New business start-ups to rise by 20%

THE number of new business start-ups is set to rise by nearly 20% this year, according to research by Bank of Ireland Business Banking.

New business start-ups to rise by 20%

Irish entrepreneurs are setting up nearly 400 new businesses every week and the total of new ventures will exceed 20,000 this year, compared with 17,000 last year.

A recent survey by the Global Economic Monitor, an international research group that covers more than 40 countries, put Ireland at the top of the table for entrepreneurial activity and estimated that one in 12 of the workforce was involved in start-up business. Most new Irish businesses focus on the services sector.

Bank of Ireland's full-year results, which were published last week, showed lending to small and medium businesses had surged 23% year-on-year on the back of improved economic conditions and greater confidence about borrowing to invest in business growth. Other recent figures from AIB and Bank of Scotland have confirmed a strong trend in new business lending.

The healthy figures come after state business development agency Enterprise Ireland said earlier this month that homegrown businesses would be the key driver of economic growth in the future and that Ireland would need to become less reliant on foreign investment to generate new jobs.

The agency has undertaken a root-and-branch restructuring programme to tailor its services to businesses that aim to grow quickly. It will spend €400 million over the next five years on promoting research and development (R&D) within Irish industry and encouraging small and medium businesses to pool their R&D resources to become international leaders in specialist sectors.

It has also thrown its weight behind a new €20 million fund set up by the government to improve productivity.
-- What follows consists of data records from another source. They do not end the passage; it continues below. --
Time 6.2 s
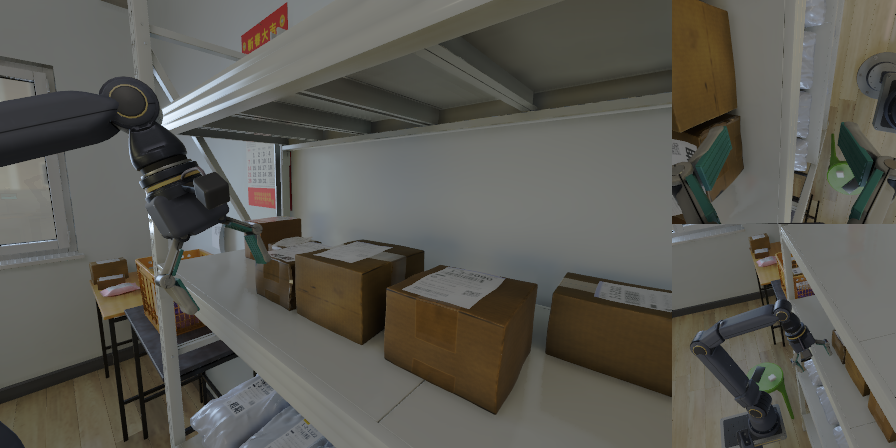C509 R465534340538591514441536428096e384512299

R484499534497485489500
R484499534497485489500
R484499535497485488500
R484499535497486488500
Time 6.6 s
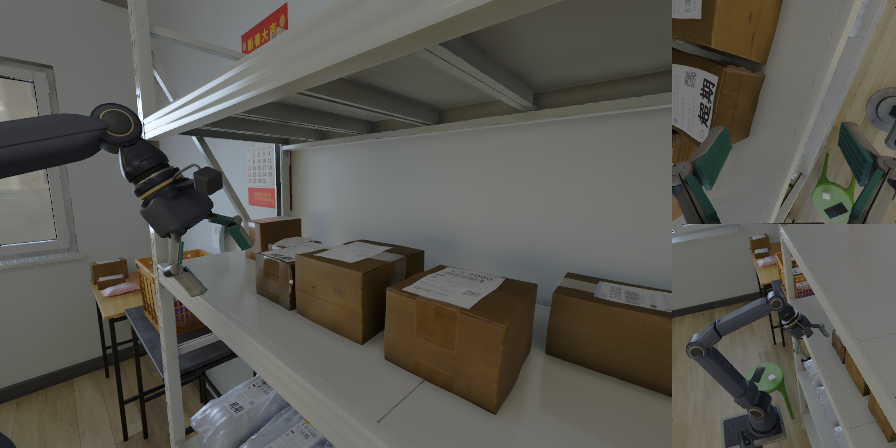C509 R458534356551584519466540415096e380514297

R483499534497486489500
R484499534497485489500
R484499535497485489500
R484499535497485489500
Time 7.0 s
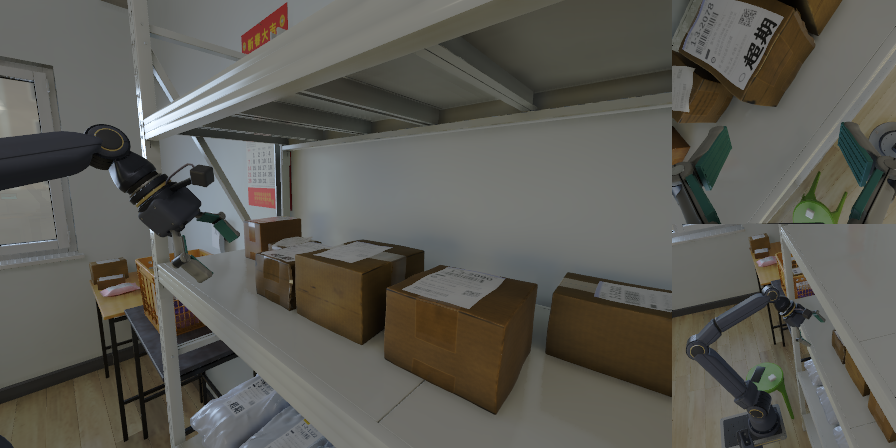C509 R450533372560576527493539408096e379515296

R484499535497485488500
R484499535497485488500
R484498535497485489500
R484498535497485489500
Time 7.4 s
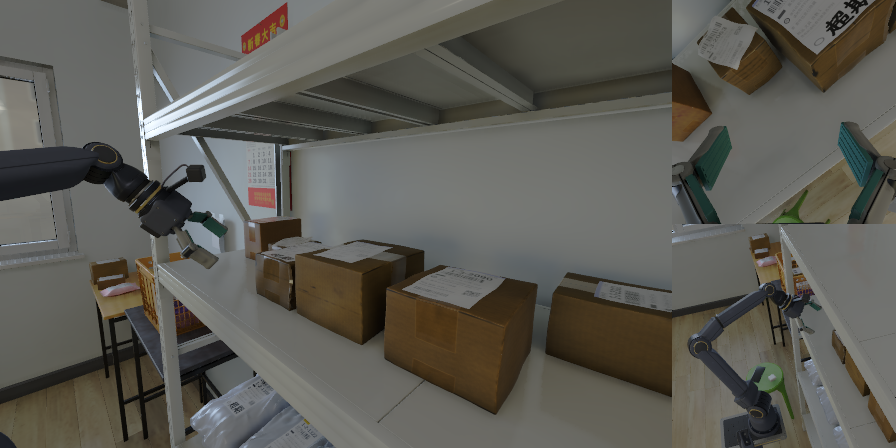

The fund is aimed at streamlining homegrown companies to allow them compete at the highest level on a global scale, by embracing technology and automation to fine-tune their costs and boost margins.

But the agency also warned that there was no room for complacency and that businesses based on a strategy of being a low-cost provider would not survive. Irish firms would need to grow more quickly than ever before and the number of companies that had achieved significant scale, by breaking through the €20 million barrier for annual revenues, was too small, it said.

Ireland needed to double the 500 companies currently spending money on R&D over the next five years and needs to be better at developing skills in technology if the country's recent economic success was to be maintained.